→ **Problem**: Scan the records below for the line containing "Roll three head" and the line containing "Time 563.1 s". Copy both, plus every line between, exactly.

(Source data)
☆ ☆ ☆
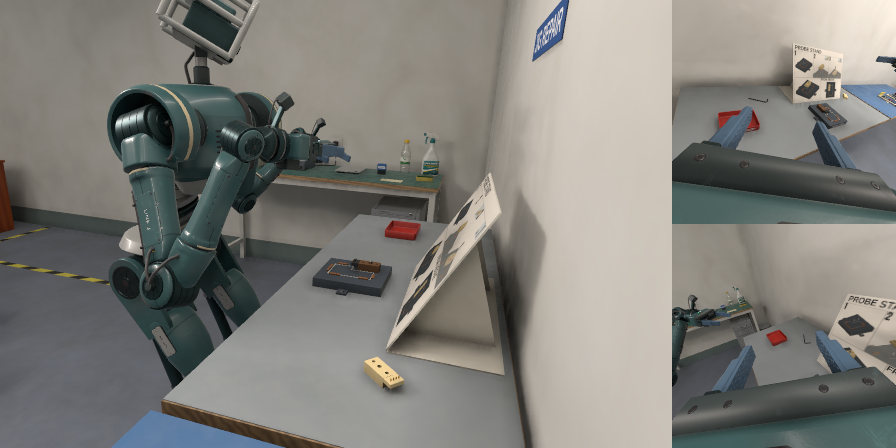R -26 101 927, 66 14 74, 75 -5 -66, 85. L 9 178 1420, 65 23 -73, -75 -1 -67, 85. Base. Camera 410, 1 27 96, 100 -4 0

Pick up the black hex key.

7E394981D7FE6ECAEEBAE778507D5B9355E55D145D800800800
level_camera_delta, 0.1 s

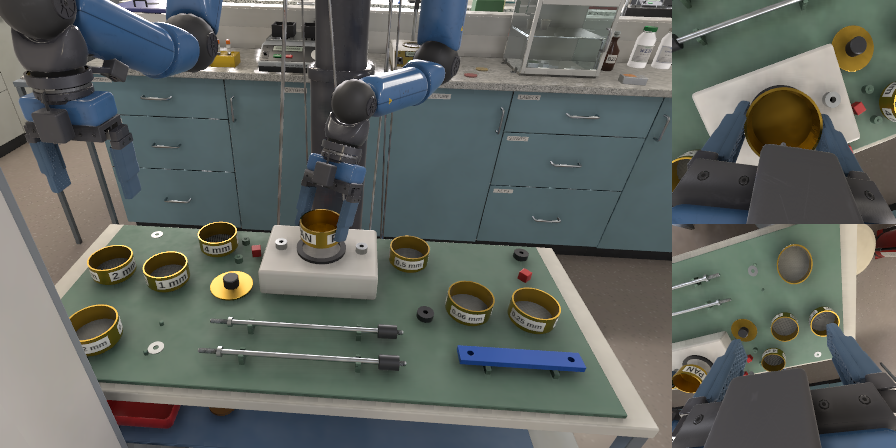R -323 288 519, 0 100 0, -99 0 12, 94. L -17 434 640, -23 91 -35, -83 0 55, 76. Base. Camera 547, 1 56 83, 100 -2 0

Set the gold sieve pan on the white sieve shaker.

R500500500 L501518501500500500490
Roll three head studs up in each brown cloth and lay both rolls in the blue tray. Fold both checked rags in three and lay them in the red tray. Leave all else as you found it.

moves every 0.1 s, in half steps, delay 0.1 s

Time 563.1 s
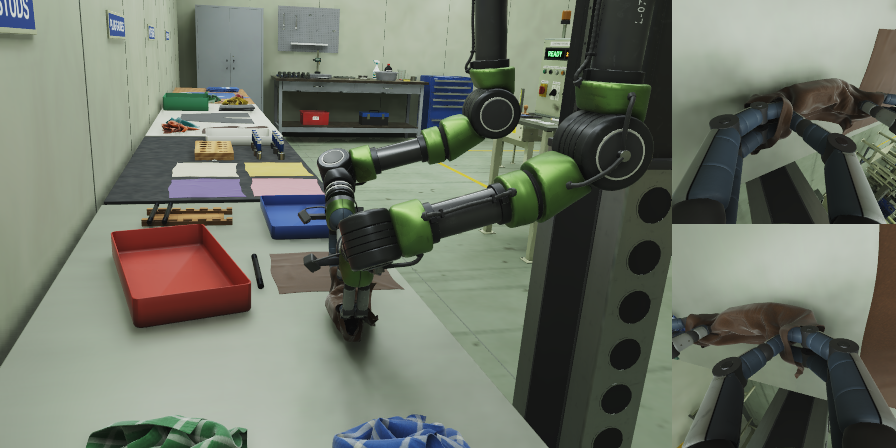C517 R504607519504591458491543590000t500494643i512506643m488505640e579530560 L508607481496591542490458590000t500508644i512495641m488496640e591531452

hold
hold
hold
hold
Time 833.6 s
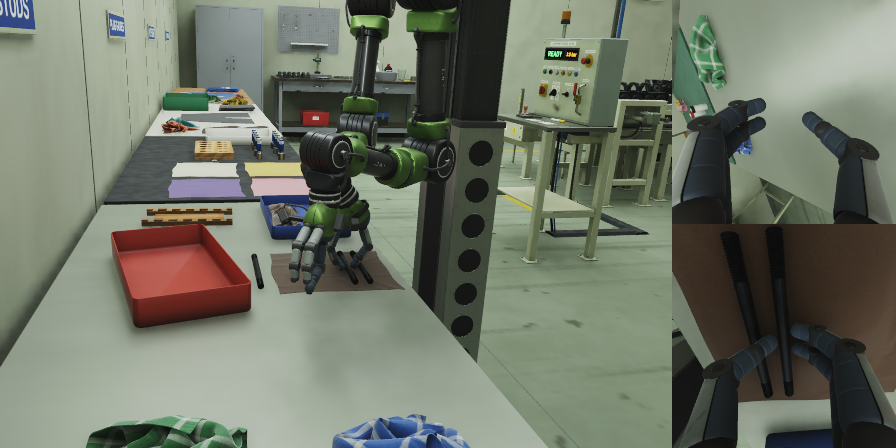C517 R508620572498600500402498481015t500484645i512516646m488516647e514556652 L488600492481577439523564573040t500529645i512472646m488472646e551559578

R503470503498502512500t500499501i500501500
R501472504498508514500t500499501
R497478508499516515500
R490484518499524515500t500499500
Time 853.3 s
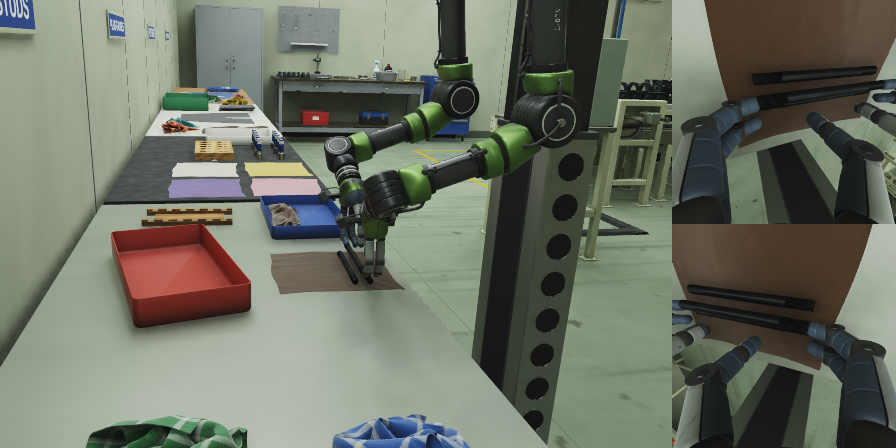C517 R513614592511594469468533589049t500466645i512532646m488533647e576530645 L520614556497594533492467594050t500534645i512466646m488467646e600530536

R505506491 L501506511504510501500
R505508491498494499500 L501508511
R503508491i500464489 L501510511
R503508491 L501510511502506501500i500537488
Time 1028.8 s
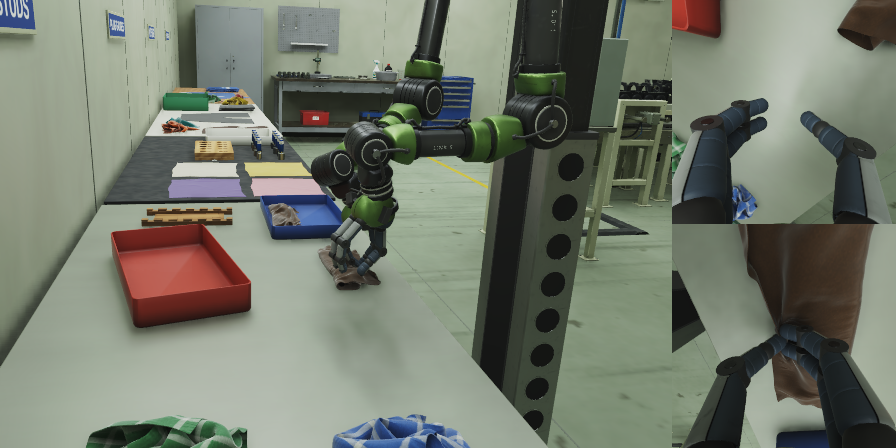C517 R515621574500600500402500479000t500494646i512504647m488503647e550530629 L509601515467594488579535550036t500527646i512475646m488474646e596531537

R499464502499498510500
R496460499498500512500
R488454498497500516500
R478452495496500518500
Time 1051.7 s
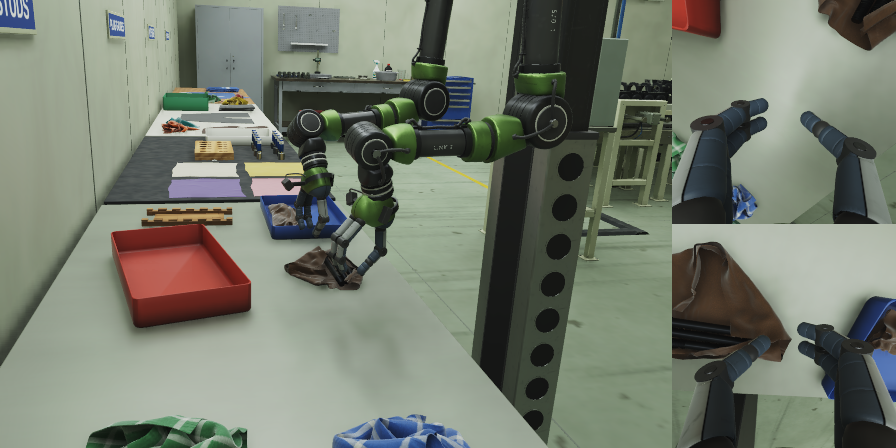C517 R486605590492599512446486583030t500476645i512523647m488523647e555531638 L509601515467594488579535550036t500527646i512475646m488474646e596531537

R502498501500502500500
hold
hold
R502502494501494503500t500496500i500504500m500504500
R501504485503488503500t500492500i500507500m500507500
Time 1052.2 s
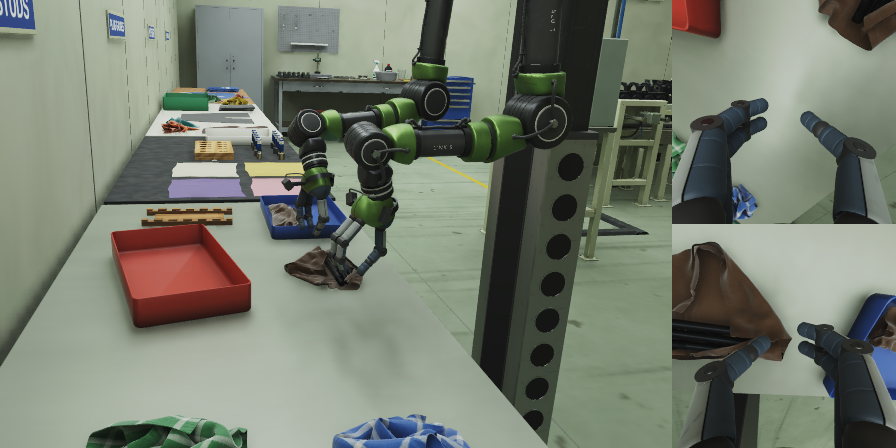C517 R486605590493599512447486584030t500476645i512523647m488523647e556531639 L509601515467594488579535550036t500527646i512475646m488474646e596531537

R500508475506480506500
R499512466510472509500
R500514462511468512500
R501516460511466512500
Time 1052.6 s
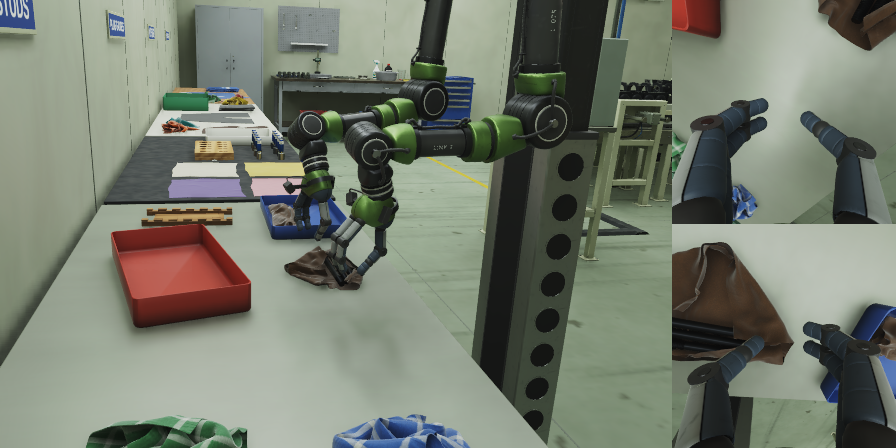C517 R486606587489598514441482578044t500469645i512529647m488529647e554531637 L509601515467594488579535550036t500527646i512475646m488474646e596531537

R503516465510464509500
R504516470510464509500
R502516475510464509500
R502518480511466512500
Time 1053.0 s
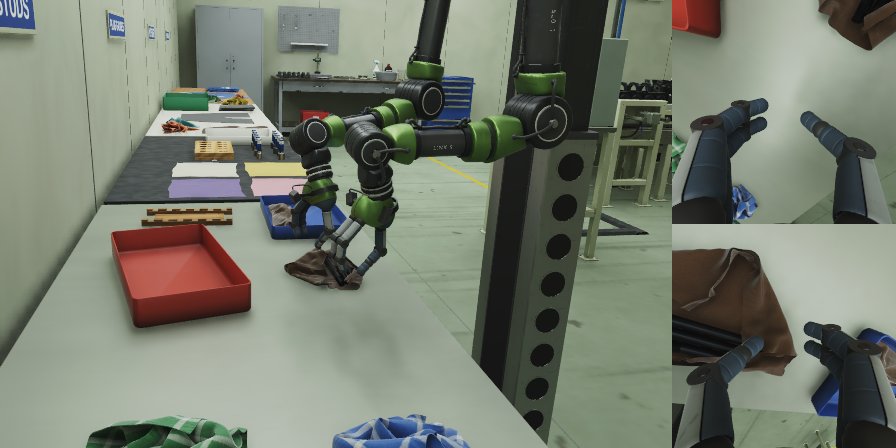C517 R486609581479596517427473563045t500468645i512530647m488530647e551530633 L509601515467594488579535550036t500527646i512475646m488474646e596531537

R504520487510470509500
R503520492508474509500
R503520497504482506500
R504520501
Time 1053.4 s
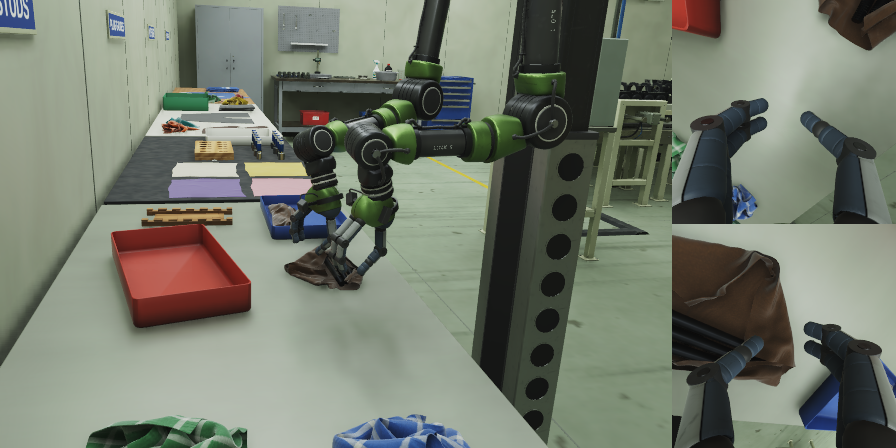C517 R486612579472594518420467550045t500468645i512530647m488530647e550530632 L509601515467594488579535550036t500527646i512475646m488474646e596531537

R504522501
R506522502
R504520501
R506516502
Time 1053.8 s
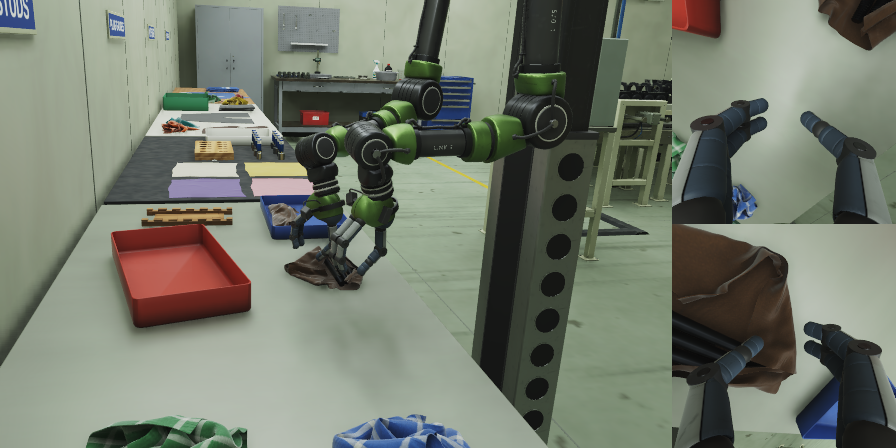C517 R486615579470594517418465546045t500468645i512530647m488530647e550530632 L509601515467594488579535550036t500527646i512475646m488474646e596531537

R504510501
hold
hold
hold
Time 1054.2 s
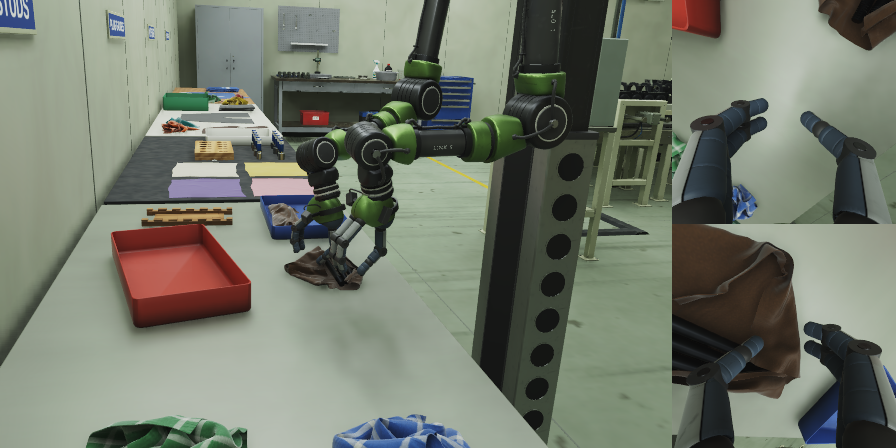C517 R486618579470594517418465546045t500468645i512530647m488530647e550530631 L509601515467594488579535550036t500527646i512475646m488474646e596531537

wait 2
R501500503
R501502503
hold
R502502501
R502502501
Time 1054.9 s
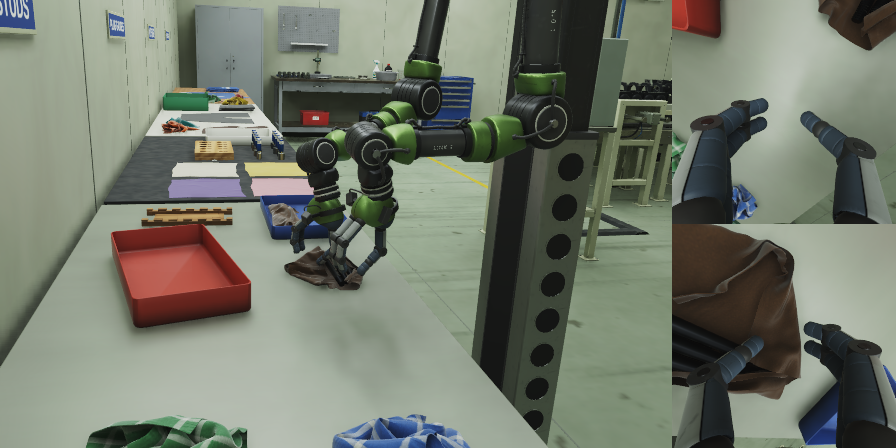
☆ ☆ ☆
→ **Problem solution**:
Roll three head studs up in each brown cloth and lay both rolls in the blue tray. Fold both checked rags in three and lay them in the red tray. Leave all else as you found it.

moves every 0.1 s, in half steps, delay 0.1 s

Time 563.1 s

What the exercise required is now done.